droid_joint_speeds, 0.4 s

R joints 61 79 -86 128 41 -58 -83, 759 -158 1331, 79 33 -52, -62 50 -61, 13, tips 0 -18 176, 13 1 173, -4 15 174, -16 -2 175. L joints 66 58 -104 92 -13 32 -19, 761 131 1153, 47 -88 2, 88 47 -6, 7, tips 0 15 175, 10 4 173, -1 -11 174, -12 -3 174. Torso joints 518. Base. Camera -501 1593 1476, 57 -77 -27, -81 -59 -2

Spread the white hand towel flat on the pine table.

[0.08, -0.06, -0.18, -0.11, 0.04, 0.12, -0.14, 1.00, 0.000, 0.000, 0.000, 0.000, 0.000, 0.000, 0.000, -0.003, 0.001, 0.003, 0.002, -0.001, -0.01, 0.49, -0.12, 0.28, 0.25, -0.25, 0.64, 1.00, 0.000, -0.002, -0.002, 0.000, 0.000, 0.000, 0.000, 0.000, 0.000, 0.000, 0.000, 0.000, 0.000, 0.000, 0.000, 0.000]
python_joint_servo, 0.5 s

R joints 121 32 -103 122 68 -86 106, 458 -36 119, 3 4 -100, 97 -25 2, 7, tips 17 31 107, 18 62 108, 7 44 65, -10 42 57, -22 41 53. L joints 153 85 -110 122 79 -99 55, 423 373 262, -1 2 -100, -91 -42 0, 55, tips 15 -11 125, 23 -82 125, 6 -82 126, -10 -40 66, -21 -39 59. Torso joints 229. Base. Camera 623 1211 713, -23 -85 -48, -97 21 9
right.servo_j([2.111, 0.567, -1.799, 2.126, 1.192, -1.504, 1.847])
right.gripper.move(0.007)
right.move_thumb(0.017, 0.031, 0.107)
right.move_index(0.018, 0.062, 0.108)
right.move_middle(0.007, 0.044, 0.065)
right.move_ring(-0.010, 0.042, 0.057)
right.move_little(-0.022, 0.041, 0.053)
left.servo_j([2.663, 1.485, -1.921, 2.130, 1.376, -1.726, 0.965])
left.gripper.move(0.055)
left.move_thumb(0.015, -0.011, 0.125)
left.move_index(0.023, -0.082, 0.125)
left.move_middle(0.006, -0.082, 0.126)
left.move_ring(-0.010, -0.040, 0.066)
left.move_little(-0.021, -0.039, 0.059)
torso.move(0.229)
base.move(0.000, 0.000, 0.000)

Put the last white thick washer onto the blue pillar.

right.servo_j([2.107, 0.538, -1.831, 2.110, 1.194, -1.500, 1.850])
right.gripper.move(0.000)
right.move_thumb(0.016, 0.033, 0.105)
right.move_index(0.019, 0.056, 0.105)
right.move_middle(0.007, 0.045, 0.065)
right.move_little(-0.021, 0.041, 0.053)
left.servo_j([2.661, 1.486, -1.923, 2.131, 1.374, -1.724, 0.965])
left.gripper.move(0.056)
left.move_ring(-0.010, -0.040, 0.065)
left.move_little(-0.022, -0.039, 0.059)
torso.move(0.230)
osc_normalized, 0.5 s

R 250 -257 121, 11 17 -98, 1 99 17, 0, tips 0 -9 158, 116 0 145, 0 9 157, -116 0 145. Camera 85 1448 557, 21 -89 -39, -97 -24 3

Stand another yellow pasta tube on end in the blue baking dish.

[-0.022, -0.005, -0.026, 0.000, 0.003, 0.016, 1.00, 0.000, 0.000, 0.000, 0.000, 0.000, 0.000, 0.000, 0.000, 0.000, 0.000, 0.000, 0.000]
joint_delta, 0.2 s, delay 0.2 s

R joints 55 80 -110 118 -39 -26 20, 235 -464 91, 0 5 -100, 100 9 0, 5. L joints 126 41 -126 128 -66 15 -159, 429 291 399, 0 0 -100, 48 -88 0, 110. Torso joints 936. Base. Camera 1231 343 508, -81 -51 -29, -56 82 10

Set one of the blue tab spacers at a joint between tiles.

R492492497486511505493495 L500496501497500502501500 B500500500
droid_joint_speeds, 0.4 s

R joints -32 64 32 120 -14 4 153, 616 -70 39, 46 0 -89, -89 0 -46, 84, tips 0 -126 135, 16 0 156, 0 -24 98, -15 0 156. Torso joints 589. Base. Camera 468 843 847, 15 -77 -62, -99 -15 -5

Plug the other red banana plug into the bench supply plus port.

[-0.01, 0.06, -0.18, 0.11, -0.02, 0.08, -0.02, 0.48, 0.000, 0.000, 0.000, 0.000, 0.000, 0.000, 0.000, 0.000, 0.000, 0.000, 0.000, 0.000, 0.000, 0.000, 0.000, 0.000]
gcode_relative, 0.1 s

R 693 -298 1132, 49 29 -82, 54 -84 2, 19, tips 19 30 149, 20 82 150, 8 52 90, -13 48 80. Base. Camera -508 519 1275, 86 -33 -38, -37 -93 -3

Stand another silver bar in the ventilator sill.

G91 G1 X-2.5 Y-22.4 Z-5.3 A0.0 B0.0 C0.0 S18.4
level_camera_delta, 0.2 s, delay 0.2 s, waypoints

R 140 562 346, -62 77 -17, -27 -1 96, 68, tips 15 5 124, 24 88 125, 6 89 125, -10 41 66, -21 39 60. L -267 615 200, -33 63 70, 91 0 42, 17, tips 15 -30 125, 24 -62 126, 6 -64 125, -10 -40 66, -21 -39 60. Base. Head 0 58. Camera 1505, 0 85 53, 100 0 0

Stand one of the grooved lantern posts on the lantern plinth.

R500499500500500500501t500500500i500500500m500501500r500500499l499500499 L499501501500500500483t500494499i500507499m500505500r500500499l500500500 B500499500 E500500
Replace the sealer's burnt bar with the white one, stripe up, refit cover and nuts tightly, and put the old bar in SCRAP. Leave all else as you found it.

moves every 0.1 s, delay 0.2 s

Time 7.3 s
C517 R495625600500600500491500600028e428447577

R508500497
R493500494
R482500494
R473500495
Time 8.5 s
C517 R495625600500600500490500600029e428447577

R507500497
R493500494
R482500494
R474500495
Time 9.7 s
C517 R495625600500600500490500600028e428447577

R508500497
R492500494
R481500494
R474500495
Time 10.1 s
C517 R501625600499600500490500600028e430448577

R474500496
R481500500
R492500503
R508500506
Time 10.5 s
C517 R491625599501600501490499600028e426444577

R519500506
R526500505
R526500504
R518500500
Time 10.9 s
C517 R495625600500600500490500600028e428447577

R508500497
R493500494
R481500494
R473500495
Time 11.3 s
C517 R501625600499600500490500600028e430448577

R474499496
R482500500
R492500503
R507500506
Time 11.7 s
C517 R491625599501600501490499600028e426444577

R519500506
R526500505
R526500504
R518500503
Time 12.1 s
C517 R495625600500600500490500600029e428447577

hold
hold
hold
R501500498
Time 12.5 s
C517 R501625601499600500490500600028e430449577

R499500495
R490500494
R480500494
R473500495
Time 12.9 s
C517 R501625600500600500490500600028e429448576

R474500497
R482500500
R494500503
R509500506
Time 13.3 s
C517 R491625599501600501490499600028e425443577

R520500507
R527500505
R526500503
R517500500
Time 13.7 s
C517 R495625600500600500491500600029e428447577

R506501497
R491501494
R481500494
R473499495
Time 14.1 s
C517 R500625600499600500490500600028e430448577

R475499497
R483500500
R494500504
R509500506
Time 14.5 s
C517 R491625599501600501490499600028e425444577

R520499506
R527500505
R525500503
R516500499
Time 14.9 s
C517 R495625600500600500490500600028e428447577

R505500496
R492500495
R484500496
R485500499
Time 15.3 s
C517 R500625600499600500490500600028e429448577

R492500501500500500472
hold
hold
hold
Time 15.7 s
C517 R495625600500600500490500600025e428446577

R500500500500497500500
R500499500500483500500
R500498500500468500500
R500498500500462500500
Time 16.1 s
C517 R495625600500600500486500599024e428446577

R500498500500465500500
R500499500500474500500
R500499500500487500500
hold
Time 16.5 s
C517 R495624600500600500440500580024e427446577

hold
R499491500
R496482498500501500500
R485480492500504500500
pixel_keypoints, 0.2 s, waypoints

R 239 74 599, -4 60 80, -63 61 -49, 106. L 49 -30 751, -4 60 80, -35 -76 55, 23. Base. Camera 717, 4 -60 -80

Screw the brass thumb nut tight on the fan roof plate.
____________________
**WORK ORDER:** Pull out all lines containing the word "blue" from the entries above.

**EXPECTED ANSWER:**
Put the last white thick washer onto the blue pillar.
Stand another yellow pasta tube on end in the blue baking dish.
Set one of the blue tab spacers at a joint between tiles.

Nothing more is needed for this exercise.